What do these findings mean?

  • The results highlight the importance of highly effective blood schizontocidal antimalarial drugs in reducing the overall burden of drug-resistant malaria.

  • The rising proportion of malaria due to P. vivax emphasizes the need for safe and effective drug regimens that clear both the blood and liver stages of P. vivax in malaria elimination efforts in coendemic regions.

Introduction

Prompt and effective treatment of malaria reduces morbidity and limits onward transmission of the Plasmodium parasite [1,2]. Large-scale use of highly efficacious antimalarial treatment regimens has contributed to significant reductions in P. falciparum malaria in many malaria-endemic regions [3,4]. P. vivax is more difficult to cure than P. falciparum because it forms dormant liver stages (hypnozoites) that are intrinsically resistant to standard schizontocidal drugs. Unless patients are treated with an effective drug regimen that clears both the blood and liver stage of the parasite, these hypnozoites can reactivate periodically, causing recurrent blood-stage infections (relapses) and ongoing transmission [5]. Malaria treatment campaigns that do not include radically curative primaquine regimens for patients infected with P. vivax may have only a modest effect on the number of cases of P. vivax malaria and thus are likely to be associated with an increase in the proportion of malaria due to this parasite compared to P. falciparum [68]. When primaquine radical cure is included in national guidelines, it is usually prescribed without prior testing for glucose-6-phosphate dehydrogenase (G6PD) deficiency. To mitigate the risks of drug-induced haemolysis, many countries recommend a 15-mg daily dose administered over 14 days despite evidence showing that 30 mg daily is more effective [9]. When supervised, a 14-day regimen of primaquine can reduce the risk of P. vivax relapse by more than 85% [10,11]; however, in most endemic settings, daily supervision of such a prolonged treatment regimen is not practical [12], and this can result in a significant reduction in primaquine adherence and effectiveness [1315]. In a large-scale observational study of patients with vivax malaria in Papua, Indonesia, the effectiveness of unsupervised primaquine was estimated to be only 10% [16].
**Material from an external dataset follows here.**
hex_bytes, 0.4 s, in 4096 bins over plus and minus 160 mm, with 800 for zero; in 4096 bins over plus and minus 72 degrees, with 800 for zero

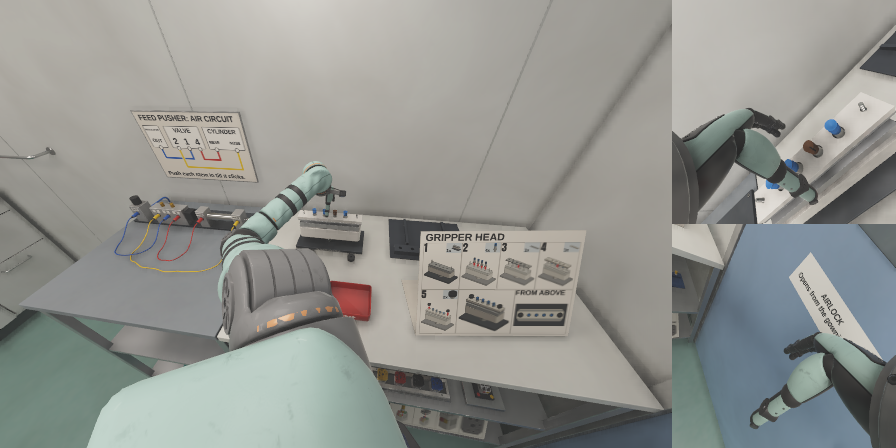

Malaria endemicity in Papua, Indonesia, varies from hypo- to hyperendemic for P. falciparum and P. vivax [17]. In the early 2000s, clinical trials and ex vivo drug-susceptibility testing demonstrated high-grade resistance to chloroquine and sulphadoxine + pyrimethamine in endemic P. falciparum strains and chloroquine resistance in P. vivax strains [1820]. Frequent, recurrent parasitaemia is more likely in the setting of high-grade drug resistance and is associated with a cumulative risk of chronic anaemia, severe malaria, and mortality [21,22]. Therefore, in March 2006, Indonesian national antimalarial treatment guidelines were changed to an artemisinin combination therapy (ACT) (dihydroartemisinin plus piperaquine [DP]) for uncomplicated malaria due to any Plasmodium species and intravenous (IV) artesunate for severe malaria. At the same time, policy for the use of primaquine in patients with P. vivax infections was changed from a total dose of 3.5 mg/kg over 14 days to a higher dose of 7 mg/kg over 14 days. Information regarding the treatment changes was distributed widely via health professionals and community leaders. In Mimika District, located in southern Papua Province, hospital and community surveillance systems were put into place prior to the policy change to allow an assessment of the subsequent changes in malaria-attributable morbidity and mortality due to either P. falciparum or P. vivax. Previous analyses from the same location have quantified the burden of malaria in the hospital, the epidemiology of malaria in the community, and local treatment-seeking behaviour [17,22,23]. The current analysis used routinely collected surveillance data collected over a 9-year period (2004 to 2013) to investigate the temporal trends in malaria morbidity and mortality before and after the change in antimalarial treatment policy and the relative impact of this intervention on the burden of P. falciparum compared with P. vivax.

Methods

Study site

The geography, climate, and demographics of Mimika District and its capital, Timika, have been described previously [17,22]. Briefly, Mimika District lies in south central Papua, eastern Indonesia, and covers an area of 21,522 km2; it has 12 subdistricts and 85 villages (Fig 1). The region has fragmented forest ranging from extensive coastal lowlands to high mountainous environments. Timika has a growing population of native Papuans and Indonesian migrants, estimated to be 120,457 in 2004 and increasing to 196,401 in 2013 [24].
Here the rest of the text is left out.